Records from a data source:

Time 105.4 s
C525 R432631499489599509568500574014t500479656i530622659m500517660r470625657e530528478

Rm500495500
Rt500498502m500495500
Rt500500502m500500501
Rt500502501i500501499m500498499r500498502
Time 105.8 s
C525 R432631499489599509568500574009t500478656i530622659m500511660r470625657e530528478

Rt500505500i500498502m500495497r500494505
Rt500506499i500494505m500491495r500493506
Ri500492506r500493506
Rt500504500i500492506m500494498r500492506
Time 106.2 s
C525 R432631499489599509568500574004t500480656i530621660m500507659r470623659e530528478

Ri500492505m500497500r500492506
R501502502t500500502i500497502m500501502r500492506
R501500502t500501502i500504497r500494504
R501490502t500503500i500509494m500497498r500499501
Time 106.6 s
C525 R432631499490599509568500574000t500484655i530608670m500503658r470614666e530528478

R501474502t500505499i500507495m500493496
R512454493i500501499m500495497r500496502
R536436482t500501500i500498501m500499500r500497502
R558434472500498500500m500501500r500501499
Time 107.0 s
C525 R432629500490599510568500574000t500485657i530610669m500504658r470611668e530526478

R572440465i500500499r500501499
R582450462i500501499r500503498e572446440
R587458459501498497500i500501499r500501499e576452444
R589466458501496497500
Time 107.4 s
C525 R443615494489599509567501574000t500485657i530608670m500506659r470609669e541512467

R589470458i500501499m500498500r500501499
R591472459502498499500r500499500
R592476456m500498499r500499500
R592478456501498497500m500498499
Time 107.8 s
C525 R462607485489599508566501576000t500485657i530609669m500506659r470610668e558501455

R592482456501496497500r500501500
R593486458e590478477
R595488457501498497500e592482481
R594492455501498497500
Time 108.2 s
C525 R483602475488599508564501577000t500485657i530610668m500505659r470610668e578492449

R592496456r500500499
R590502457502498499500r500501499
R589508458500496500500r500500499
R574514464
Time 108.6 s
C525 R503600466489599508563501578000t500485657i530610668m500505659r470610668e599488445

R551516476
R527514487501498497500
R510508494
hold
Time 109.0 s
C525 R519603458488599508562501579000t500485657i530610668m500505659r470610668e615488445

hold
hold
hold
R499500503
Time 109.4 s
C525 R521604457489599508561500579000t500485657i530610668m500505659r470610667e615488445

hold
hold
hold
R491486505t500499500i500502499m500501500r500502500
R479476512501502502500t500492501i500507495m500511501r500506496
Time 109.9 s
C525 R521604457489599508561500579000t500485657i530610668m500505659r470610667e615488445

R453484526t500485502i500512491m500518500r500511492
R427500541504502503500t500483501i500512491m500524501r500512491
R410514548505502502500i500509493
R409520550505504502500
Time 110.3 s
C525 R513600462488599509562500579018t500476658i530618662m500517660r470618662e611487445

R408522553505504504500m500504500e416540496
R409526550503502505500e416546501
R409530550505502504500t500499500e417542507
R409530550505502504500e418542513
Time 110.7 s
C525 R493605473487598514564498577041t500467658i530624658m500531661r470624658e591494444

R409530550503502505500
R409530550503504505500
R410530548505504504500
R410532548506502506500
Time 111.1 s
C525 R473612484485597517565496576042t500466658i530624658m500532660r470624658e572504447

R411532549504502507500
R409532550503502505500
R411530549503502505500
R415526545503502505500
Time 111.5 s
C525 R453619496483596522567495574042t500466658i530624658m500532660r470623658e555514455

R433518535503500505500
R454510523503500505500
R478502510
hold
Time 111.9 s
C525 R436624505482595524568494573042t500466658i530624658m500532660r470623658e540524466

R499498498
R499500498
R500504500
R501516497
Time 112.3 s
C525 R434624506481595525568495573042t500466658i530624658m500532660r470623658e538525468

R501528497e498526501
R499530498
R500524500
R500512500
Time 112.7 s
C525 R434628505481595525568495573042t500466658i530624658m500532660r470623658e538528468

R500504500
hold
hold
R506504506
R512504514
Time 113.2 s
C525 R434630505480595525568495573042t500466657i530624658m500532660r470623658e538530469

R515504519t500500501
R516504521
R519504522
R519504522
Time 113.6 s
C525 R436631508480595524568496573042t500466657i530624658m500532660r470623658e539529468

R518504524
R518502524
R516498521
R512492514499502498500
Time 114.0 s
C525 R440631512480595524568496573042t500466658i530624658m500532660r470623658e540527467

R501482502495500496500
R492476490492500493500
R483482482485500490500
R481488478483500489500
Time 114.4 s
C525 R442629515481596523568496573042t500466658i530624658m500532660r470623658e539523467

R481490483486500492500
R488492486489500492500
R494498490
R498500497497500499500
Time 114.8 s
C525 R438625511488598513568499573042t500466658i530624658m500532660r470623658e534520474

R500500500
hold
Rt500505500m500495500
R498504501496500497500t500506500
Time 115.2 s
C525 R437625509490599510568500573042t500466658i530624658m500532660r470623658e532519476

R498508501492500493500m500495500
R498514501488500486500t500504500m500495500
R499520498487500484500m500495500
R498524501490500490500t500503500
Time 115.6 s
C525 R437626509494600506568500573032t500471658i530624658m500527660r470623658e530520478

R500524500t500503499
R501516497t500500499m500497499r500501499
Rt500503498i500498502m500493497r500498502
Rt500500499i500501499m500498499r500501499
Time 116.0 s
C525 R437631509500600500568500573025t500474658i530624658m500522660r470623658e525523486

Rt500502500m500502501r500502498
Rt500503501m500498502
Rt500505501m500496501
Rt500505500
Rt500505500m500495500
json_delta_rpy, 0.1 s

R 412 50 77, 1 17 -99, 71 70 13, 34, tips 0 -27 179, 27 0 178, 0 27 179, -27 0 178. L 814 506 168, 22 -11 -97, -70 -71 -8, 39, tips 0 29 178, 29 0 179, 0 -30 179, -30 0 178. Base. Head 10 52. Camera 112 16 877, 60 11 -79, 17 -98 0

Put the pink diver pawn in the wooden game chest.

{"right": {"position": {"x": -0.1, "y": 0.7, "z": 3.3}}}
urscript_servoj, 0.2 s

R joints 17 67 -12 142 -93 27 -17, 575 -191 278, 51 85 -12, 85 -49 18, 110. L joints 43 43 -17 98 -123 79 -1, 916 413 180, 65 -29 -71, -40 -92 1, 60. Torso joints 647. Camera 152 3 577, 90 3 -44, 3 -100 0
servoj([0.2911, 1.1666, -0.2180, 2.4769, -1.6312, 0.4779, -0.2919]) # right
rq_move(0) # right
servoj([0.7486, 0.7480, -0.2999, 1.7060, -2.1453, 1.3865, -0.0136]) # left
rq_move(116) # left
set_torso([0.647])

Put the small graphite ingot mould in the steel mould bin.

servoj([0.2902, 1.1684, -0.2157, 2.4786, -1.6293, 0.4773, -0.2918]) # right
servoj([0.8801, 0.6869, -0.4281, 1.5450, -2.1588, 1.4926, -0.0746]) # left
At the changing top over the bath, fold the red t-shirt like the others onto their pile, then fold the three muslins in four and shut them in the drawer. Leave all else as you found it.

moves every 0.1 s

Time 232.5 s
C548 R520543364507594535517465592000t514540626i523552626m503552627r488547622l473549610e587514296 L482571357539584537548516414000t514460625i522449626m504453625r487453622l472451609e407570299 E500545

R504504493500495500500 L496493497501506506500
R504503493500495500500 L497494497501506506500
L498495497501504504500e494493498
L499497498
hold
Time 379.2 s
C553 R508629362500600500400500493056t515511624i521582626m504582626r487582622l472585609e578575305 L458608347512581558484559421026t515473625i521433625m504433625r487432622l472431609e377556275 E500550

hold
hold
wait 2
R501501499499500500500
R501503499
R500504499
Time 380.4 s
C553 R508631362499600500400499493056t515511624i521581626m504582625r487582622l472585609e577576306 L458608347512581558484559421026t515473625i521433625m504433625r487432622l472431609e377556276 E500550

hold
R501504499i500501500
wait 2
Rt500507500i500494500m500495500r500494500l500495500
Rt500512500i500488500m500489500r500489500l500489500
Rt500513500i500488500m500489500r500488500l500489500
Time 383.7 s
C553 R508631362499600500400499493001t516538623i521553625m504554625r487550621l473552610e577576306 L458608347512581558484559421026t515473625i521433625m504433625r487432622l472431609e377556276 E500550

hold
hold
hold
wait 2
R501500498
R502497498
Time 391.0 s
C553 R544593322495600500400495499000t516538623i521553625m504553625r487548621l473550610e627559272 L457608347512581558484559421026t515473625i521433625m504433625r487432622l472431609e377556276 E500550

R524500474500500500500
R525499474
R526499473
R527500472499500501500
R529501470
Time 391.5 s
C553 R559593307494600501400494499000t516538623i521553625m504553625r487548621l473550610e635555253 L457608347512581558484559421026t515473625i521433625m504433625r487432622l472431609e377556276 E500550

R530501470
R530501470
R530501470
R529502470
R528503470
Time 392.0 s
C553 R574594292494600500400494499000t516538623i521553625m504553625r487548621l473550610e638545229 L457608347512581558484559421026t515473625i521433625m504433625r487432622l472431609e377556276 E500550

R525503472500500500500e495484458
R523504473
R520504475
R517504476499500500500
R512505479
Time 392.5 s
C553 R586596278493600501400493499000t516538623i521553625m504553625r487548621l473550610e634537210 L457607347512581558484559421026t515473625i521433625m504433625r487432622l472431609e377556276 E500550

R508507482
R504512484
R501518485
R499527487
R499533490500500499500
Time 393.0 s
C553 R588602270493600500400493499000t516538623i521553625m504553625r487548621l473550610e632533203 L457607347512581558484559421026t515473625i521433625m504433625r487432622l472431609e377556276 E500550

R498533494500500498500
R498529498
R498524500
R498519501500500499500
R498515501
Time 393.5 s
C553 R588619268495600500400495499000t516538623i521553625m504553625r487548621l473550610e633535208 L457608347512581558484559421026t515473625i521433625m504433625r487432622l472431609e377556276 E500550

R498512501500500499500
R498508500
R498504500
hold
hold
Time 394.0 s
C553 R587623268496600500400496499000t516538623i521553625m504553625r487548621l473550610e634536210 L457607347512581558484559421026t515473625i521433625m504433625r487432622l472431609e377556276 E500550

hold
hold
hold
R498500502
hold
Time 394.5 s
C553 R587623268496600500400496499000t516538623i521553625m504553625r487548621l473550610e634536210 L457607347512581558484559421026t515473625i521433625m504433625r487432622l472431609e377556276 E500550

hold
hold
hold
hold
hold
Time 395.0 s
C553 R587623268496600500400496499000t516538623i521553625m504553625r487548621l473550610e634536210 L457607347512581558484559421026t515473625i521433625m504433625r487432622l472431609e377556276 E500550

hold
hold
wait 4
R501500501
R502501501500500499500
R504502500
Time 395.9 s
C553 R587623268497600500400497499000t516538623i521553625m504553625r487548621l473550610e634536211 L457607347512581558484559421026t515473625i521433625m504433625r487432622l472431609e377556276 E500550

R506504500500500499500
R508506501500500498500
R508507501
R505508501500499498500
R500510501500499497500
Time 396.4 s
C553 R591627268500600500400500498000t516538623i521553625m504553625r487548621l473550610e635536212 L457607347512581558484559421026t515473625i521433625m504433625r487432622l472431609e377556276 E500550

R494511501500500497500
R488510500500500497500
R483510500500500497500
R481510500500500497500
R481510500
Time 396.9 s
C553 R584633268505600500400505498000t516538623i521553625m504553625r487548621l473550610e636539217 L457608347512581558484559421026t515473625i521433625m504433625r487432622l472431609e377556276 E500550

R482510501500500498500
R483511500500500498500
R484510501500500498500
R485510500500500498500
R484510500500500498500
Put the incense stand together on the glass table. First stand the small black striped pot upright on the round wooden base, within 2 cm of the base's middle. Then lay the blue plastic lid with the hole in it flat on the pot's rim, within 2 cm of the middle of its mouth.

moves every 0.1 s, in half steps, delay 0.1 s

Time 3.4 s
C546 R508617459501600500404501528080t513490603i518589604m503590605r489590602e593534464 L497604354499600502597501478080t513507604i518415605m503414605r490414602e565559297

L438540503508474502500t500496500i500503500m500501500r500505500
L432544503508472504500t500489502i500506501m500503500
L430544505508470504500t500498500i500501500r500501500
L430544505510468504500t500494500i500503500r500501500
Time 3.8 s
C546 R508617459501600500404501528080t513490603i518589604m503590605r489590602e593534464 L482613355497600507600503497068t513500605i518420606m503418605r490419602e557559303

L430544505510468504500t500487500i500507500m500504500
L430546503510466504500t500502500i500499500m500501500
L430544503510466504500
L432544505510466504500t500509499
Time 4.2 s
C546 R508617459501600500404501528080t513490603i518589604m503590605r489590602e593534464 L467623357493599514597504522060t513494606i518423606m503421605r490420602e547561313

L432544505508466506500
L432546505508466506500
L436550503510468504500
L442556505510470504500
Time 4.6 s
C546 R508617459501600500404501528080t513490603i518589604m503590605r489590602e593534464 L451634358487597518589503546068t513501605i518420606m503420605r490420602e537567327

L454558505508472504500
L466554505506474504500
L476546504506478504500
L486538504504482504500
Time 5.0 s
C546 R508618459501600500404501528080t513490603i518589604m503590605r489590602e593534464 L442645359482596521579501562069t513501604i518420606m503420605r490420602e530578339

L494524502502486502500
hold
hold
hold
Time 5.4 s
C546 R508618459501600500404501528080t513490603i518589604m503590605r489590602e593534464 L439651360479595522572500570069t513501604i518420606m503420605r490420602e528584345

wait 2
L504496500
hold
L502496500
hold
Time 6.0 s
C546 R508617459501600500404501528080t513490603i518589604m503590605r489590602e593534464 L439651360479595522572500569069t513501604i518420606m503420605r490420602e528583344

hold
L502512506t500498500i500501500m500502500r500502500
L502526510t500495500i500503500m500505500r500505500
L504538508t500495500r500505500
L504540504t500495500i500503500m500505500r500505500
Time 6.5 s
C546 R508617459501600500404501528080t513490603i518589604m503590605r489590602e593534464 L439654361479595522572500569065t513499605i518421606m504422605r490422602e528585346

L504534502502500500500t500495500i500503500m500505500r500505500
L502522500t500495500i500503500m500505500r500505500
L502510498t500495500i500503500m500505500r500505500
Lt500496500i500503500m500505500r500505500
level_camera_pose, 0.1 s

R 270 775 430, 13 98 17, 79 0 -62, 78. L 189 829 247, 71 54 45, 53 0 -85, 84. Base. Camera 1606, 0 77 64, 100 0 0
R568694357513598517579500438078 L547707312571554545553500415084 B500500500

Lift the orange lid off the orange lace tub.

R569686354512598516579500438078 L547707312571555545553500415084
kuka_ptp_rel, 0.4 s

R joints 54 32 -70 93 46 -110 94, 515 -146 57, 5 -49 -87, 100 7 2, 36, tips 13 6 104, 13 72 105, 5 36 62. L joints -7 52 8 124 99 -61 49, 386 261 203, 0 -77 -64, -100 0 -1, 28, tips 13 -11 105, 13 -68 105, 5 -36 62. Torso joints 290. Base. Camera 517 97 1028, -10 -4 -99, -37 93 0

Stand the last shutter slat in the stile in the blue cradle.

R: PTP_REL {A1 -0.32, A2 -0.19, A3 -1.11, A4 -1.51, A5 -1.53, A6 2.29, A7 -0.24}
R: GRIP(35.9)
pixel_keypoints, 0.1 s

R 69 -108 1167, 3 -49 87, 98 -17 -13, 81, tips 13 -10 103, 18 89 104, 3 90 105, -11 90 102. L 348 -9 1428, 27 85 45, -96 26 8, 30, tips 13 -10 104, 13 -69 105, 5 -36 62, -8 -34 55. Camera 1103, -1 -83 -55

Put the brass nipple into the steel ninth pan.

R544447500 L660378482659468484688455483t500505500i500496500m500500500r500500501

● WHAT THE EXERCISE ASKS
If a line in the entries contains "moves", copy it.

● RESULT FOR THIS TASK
moves every 0.1 s
moves every 0.1 s, in half steps, delay 0.1 s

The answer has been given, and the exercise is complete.